İslam’ın, müntesiplerine öğrettiği her bir ibadette, insanın ruhunu ve bedenini geliştirecek yönler vardır. Zira İslam, insanı bir bütün olarak ele alır ve onu her yönüyle tatmin eder. Mesela namaz, Allah’ın huzuruna çıkmak için en büyük bir ibadettir. Aracıya, vasıtaya gerek kalmadan her inanan, namazla Allah’ın huzuruna varır ve O’na içini döker, O’ndan medet bekler. Hele bir de namazını tam bir konsantrasyonla, Allah huzurunda bulunmanın şuuruyla kılarsa işte o zaman birden gökler ötesiyle irtibata geçer ve tarif edilmez zevkler yaşar. Bu zevki bir başka yerde bulması da mümkün değildir. Çünkü birincisi namazı ibadet kastıyla kılar, ikincisi ise hedefinde Allah ve O’nun rızası vardır. İşte bu iki husus, Müslüman’ı yaptığı ibadetlerde ve bütün hayatında farklı kılar ve başka uygulamalara ihtiyaç bırakmaz. Evet ibadet kastı ve Allah rızasını gaye edinme.. yoga ve benzeri uygulamalara başvuranlarda ise, bu iki husus yoktur. Ne ibadet kastıyla yaparlar yaptıklarını ne de hedeflerinde Allah rızası vardır. Bütün mesele onlara göre ruhu geliştirmek, bir başka ruhla bütünleşmek, ruhun kendine mahsus olan ve içinde potansiyel olarak bulunun zevke ulaşmak, bu arada spor yapmak, bedeni de geliştirmek vs.dir. Bunlar, bizim anladığımız manada ruhu tatmin etmez. Zira yukarıda da beyan ettiğimiz gibi ruh, Allah’tan insana üflenmiş bir nefhadır bir kutsi nefestir. (Bkz: Secde Suresi, 32/9; Enbiya Suresi, 21/91) Bu durumda onun Allah’la irtibatı koparılarak tatmin edilmesi mümkün değildir.
Yogayı sadece spor maksadıyla yapan ve gerisi önemli değil diye düşünenlere gelince, sonu riskli olan, zamanla bir resime, bir heykele tapınmaya kadar götüren böyle bir metottan uzaklaşıp, sonu risksiz ve insanı beden itibariyle geliştiren başka spor dallarını uygulamak gerekir.

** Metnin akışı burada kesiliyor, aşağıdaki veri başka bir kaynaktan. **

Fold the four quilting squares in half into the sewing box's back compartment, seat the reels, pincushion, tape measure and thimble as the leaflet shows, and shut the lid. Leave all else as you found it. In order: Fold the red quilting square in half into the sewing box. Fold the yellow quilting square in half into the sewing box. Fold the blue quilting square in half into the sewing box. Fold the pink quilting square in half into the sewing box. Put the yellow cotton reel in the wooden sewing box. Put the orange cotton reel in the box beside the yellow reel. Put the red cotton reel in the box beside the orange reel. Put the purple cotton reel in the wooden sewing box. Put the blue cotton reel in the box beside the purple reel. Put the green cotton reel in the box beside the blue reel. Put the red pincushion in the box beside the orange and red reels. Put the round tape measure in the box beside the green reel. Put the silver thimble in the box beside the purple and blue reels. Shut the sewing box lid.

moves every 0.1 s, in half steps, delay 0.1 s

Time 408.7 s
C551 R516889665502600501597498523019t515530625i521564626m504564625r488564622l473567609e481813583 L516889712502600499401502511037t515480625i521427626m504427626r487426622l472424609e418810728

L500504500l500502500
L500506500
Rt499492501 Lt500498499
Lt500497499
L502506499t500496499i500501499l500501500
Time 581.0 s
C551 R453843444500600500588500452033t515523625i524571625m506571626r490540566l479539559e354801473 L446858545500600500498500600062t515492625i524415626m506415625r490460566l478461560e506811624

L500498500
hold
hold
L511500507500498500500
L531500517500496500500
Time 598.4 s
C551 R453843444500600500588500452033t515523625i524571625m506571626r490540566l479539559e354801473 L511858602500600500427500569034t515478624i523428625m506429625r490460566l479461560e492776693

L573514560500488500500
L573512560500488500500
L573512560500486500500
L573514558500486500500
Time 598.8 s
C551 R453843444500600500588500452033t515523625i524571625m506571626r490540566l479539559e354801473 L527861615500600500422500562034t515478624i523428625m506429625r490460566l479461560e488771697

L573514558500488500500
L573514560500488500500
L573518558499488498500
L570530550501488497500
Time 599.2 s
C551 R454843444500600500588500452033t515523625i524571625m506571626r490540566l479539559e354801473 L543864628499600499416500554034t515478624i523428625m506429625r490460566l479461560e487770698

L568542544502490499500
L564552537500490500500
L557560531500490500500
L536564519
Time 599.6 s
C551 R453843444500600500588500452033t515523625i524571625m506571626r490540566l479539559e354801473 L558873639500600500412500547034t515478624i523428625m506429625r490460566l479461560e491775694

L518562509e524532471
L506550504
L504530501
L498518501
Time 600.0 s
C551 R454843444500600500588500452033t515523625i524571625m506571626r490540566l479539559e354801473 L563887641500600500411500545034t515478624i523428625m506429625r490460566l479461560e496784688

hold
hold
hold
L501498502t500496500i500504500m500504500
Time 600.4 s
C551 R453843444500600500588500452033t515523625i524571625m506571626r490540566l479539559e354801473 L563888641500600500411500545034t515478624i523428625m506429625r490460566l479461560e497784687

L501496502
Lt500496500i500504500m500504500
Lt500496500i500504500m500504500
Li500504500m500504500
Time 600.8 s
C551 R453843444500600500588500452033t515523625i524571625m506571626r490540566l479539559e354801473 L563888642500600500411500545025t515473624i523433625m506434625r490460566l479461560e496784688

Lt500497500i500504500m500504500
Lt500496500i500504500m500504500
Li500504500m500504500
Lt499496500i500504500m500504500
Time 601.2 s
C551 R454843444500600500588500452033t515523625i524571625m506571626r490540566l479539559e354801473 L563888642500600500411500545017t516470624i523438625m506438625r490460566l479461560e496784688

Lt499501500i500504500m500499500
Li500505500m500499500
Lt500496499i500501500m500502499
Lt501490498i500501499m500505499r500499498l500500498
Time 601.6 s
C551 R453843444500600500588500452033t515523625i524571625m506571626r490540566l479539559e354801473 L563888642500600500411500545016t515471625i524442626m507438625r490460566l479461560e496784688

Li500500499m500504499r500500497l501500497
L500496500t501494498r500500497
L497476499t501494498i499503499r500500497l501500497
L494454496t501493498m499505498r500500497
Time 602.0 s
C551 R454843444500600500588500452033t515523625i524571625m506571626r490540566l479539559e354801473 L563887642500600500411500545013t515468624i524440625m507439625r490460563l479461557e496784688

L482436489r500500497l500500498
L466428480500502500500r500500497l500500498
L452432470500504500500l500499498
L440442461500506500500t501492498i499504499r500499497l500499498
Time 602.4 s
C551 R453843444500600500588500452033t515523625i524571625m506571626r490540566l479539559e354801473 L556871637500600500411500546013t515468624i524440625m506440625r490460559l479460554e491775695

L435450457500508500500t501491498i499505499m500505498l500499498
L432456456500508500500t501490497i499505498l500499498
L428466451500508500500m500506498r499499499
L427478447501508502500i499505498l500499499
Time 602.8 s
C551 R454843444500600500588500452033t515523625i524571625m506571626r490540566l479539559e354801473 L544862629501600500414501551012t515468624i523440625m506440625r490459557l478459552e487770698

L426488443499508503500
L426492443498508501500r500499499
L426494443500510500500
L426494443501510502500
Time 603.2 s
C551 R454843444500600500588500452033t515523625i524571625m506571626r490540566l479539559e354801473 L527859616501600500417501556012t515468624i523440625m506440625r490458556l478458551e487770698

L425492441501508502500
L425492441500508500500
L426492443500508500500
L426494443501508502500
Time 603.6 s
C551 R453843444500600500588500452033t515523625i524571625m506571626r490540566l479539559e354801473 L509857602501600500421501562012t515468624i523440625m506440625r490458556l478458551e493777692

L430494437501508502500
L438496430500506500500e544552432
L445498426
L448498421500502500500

Diğer türlü Allah korusun, bedenimi geliştiriyorum diye ruha ehemmiyet vermemek, beden gibi dar kalıplı ve fani bir sistemi düşünürken, ruh gibi sahibini bularak ve ebedî yaşayarak tatmin olacak olan bir harika sistemi ihmal etmek, ruhu bedene yedirmek manasına gelir ki bu da insanın insanlığının bitişi demektir. Sadece insanlığın bitişi de değildir, aynı zamanda ebedi bir hayatın sönmesi manasına gelir.